Interpersonal Comparisons of Utility
Interpersonal comparisons of utility (that is, of preferred positions on an individual’s preference scale) are known to be scientifically impossible in economics. LSE economist Lionel Robbins, who published the second edition of his famous Essay on the Nature and Significance of Economic Science in 1935, argued that interpersonal comparisons of utility could not be used to justify either redistribution of income or even free trade—both policies that he favored, very strongly in the last case. (See my anniversary review in the Winter issue of Regulation.)
Modern economic theory does not even need to assume diminishing marginal utility of income or consumption, only a diminishing rate of substitution between goods. Constitutional political economy à la Buchanan cleverly avoids the impossible mission of comparing individual utilities, as I point out in my review of James Buchanan and Gordon Tullock’s classic book The Calculus of Consent:
By focusing on each individual’s rational decision to adhere to a social contract that serves his interests, Buchanan and Tullock avoid the problem known as the interpersonal comparisons of utility.
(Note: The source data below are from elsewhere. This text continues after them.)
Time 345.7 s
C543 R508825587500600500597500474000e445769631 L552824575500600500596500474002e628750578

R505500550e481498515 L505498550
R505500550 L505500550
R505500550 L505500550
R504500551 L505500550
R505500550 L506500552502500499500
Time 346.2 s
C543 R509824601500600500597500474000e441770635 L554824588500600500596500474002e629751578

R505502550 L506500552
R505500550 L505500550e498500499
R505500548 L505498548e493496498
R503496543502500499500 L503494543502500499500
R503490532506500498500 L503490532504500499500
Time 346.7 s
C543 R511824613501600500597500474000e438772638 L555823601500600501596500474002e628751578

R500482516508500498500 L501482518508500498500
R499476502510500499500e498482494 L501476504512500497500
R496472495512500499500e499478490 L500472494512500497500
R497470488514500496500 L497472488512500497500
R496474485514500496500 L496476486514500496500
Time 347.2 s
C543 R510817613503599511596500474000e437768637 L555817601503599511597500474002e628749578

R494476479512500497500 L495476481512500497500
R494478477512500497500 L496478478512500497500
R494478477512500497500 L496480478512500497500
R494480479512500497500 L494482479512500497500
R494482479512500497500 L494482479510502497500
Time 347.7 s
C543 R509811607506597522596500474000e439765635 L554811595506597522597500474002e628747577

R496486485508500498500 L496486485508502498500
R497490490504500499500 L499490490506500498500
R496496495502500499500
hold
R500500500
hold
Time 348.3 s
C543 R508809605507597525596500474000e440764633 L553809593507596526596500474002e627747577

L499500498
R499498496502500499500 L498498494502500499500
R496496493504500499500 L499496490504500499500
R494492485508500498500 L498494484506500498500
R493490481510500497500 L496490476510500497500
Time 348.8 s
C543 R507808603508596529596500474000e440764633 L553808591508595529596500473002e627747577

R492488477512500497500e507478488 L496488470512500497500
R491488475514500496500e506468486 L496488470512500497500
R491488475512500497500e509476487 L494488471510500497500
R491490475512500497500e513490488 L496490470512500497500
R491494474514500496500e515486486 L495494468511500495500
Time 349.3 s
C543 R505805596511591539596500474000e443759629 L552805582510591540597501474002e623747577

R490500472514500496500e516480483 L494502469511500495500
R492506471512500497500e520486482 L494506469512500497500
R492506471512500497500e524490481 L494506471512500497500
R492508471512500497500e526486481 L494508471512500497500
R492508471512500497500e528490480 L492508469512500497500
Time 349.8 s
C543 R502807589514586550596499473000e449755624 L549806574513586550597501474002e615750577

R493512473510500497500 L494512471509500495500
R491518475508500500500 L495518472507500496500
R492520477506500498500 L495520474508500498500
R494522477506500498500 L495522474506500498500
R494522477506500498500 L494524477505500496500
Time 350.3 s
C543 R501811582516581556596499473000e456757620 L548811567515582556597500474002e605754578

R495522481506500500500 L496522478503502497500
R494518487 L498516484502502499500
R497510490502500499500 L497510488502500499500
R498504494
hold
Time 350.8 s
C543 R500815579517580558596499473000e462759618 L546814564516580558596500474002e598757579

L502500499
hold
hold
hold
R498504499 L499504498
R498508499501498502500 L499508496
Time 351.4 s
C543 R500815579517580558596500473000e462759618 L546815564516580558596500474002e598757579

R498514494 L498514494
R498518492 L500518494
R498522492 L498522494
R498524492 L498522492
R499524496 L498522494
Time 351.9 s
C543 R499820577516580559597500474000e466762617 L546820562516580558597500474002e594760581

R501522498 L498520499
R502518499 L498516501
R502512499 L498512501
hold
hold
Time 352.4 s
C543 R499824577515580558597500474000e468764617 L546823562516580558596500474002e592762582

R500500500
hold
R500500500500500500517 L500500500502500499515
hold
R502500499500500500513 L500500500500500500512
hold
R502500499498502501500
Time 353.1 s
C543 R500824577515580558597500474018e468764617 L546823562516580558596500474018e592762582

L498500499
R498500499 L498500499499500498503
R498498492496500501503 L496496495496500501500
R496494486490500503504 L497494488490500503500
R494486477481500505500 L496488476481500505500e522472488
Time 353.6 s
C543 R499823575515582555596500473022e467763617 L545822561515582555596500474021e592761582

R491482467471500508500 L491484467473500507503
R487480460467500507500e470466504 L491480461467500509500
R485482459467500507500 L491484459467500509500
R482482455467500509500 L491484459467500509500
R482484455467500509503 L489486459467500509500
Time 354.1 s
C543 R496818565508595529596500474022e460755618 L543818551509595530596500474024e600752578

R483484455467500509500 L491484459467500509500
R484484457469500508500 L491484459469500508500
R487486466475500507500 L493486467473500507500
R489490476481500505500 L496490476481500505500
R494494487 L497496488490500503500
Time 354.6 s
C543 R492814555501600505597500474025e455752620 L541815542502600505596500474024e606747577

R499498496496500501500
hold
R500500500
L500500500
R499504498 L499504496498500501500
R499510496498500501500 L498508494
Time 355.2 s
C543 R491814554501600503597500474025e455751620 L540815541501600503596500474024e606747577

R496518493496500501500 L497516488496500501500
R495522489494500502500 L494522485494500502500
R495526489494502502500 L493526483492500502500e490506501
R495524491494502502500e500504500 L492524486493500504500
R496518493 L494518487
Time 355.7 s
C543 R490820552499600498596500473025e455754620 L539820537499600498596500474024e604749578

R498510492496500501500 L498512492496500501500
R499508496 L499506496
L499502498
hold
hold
Such comparisons are scientifically impossible because each individual’s utility is subjective, in his own head. But, of course, an individual can decide whether he prefers one situation to another for himself.
There is no way to demonstrate that the poor get more utility from a given redistribution than the rich lose in financing the transfer. Does a rich woman from whom $50 is taken and transferred to a poor man lose less utility than the latter gains? Suppose the rich woman would have bought one more bottle of Bourgogne and the poor man buys three cases of beer with the transfer. Does your (or another external observer’s) opinion change if we suppose that the poor man buys three jugs of milk instead?
An external observer must evaluate what is better, according to his own preferences or perhaps values (“in an ideal society, the poor should drink more milk”). Interpersonal comparisons of utility are moral opinions (what society should be) or, if it is one of the parties involved who makes the comparison, self-interested claims (“I want more beer”). Hence the impossibility of scientific interpersonal comparisons of utility. There is no way to tell whether the transfer has increased or decreased “aggregate utility,” an expression that has no ascertainable meaning in economics.
Add to this that if money is redistributed from a few rich to many poor, the gain by any of the latter must be so much smaller, and the argument for redistribution is even more debatable.
There are extreme cases where nearly everybody would agree that little utility is lost on one side and much gained on the other: consider the transfer of $10 from Bill Gates to a homeless man in a tent near a Macdonald’s. But this still remains merely an intuition because the ordinal ranking of some good (more or less preferred to other goods) is not comparable across the preferences of two separate individuals. Anyway, moral intuitions about such extreme cases don’t seem to provide any general justification for coercion.
Some argue that parents implicitly make utility comparisons among their children. But is this really what parents do or should do? Don’t they instead compare different future opportunities for each child while assuming the equality of their children? Children, by definition, cannot make such evaluations, and their parents are the best placed to do it. Even then, some external observers may disagree with some parents’ decisions. The two parents may disagree among themselves. At any rate, the government is not our parent.
One might think he can read in a friend’s mind, but somebody else, including the friend himself or herself, may think differently.
When they are not constrained, politicians and other rulers may, implicitly or explicitly, make interpersonal utility comparisons among their subjects. This does not prove that their comparisons are not arbitrary or self-interested. As Anthony de Jasay wrote, “when the state cannot please everybody, it will choose whom it had better please.” Indeed, the redistribution often goes from the poor to the rich. Do interpersonal utility comparisons only break down when the results go the “wrong” way?
Some economists, including Nobel prizewinner Amartya Sen, have proposed counter-arguments against the rejection of interpersonal utility comparisons. One is that external observers or public discussion can form objective opinions on interpersonal utility. Another one is that utility as judged by the individual himself—that is, what he prefers—is not really what he prefers. Still another counter-argument is that there is more in life than what an individual likes in his own life. All these counter-arguments seem to crucially depend on assuming that external observers know, in a paternalist or elitist way, what other individuals prefer or should prefer. (For a summary of the counter-arguments, see Amartya Sen, Collective Choice and Social Welfare, Expanded edition [Harvard University Press: 2007], pp. 1-41.)
Influenced by Buchanan, I would argue that, if we hold the equality of all individuals to be a crucial normative value, public policy and the very existence of government cannot be justified by impossible interpersonal comparisons of utility. The justification must come from the enforcement by a limited government of the general rules to which individuals can be presumed to unanimously consent at some abstract social-contract or constitutional stage (see James Buchanan, Why I, Too, Am Not a Conservative [Edward Elgar, 2005]; and his seminal The Limits of Liberty  [Liberty Fund, 2000]). Perhaps we can fit into this approach the economic justification of government as a producer of strict “public goods” or the Hayekian theory of the rule of law as coordinating conventions. Otherwise, only anarchy seems to be morally justifiable.